Discussing her involvement with Children and Screens, Dr. Reich emphasized the importance of the Institute’s Congresses and research retreats. In her view, the Institute’s earlier Congresses and research retreats addressed a need for creating spaces for interdisciplinary researchers to discuss the growing research on digital media impacts on children from a developmental angle. “I was excited that Children and Screens was filling this much needed gap in the [United States] for doing this kind of research and having a space that brought people together.”
By 2022, Dr. Reich formally joined the Advisory Board, describing it as a natural progression: “I already had one foot in,” but at this time she “jumped in all the way.”

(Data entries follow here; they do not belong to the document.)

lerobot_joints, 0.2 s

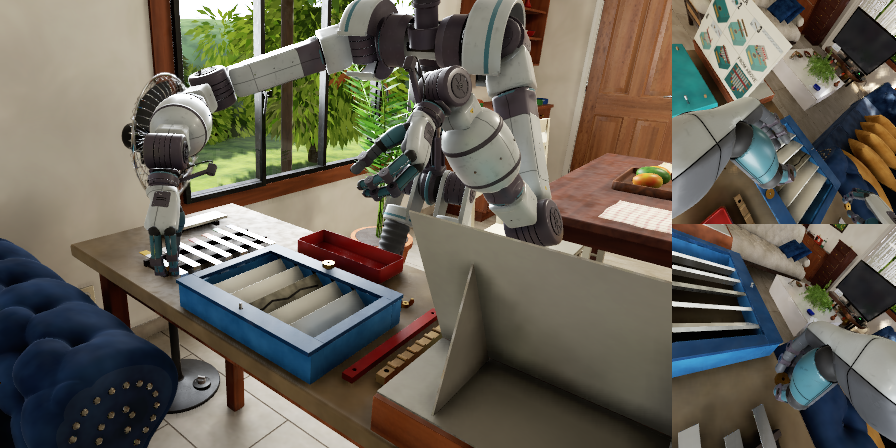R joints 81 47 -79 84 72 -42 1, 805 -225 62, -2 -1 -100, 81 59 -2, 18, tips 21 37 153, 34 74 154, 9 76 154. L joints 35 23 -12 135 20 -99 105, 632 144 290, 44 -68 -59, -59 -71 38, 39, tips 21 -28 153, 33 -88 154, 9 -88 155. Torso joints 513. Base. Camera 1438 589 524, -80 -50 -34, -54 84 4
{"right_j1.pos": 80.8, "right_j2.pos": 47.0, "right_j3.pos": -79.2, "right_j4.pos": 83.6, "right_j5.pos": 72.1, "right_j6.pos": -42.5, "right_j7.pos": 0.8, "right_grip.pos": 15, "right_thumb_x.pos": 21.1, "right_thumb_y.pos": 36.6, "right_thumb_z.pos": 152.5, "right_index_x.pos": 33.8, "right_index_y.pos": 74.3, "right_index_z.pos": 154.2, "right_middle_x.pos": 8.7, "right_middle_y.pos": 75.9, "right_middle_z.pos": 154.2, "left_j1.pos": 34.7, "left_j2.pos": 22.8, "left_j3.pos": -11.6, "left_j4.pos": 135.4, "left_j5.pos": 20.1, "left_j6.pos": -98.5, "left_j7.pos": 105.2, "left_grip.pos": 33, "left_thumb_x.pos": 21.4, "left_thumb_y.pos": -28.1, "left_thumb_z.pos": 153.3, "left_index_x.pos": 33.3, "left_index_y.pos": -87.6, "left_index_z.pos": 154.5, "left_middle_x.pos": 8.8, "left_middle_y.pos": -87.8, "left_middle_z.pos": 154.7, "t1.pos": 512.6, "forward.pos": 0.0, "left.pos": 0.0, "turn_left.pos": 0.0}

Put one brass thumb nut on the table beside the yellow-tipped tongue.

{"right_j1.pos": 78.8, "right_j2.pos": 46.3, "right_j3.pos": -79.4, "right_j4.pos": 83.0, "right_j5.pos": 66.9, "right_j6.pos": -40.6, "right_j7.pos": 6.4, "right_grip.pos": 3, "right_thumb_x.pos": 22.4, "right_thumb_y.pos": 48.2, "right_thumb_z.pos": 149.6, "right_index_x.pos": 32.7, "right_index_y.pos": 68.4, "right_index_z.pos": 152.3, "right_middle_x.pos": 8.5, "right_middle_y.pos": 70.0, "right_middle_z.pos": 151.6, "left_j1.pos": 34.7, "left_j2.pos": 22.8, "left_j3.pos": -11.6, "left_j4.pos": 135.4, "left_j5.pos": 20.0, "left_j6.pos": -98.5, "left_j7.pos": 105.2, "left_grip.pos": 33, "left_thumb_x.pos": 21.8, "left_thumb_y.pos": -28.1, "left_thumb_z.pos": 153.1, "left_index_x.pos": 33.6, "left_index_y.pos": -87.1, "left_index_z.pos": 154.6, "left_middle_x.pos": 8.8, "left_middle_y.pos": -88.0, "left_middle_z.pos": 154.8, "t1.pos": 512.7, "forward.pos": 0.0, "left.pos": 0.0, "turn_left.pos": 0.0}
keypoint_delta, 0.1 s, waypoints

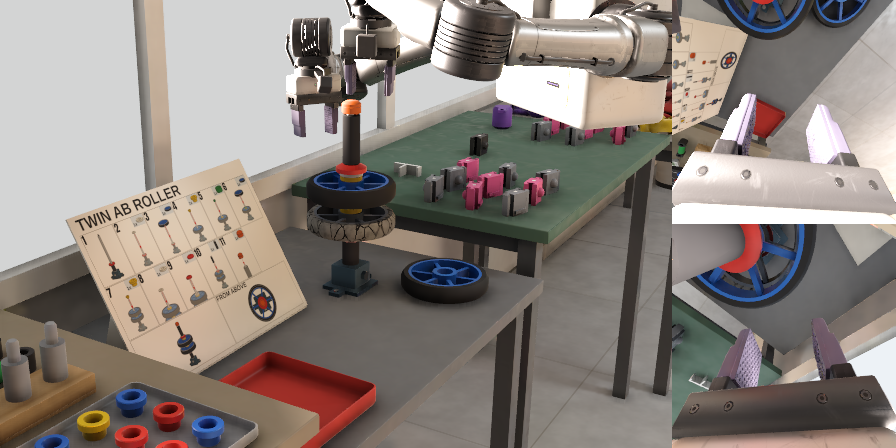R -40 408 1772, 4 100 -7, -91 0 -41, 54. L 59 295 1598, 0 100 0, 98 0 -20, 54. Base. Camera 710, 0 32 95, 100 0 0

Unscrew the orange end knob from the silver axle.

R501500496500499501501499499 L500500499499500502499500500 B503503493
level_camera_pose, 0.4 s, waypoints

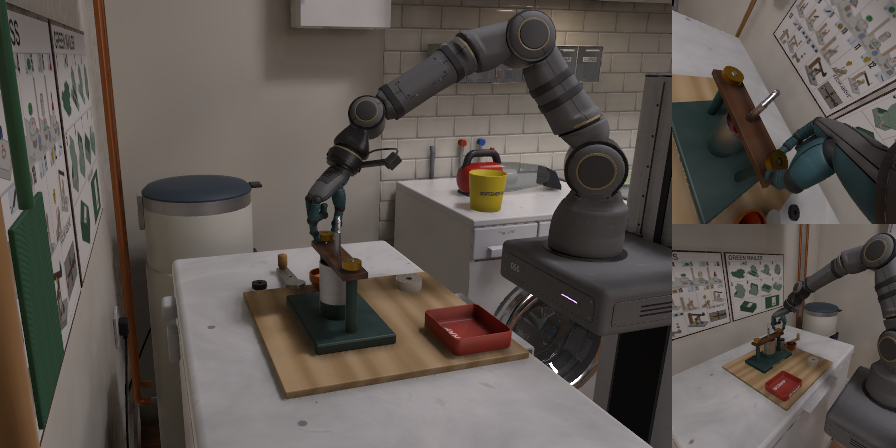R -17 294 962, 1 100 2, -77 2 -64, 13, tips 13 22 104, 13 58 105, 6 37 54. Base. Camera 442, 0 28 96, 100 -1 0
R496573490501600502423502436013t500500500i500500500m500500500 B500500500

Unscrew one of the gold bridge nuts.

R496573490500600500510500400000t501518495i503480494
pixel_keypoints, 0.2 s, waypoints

She continues to value the shared mission and collegial spirit of the Children and Screens community. “It’s such a great group of people who are really passionate about supporting children, with very diverse backgrounds and interests.”
I was excited that Children and Screens was filling the much needed gap for this kind of research and having a space that brought people together.

Looking Ahead
Dr. Reich’s current research includes a focus on understanding the intersection of children’s online and offline experiences in the context of family lives and the influence of varying socioeconomic, identity and other factors.
“We haven’t gotten to a place where we understand the ecology of families’ uses of media for the diverse array of families, structures, resources, identities, processes in our country.” Dr. Reich emphasized the importance of future research that reflects the full range of children’s experiences, noting that media effects “all children’s lives” and that research must “speak to all different types of kids and families to best support them.”